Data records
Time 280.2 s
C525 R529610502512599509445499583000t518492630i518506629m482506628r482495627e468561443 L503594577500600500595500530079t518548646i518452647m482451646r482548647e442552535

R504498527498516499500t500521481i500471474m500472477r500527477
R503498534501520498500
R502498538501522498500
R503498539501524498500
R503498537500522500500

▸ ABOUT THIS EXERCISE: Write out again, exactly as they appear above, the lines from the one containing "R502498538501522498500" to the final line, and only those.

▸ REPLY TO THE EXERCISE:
R502498538501522498500
R503498539501524498500
R503498537500522500500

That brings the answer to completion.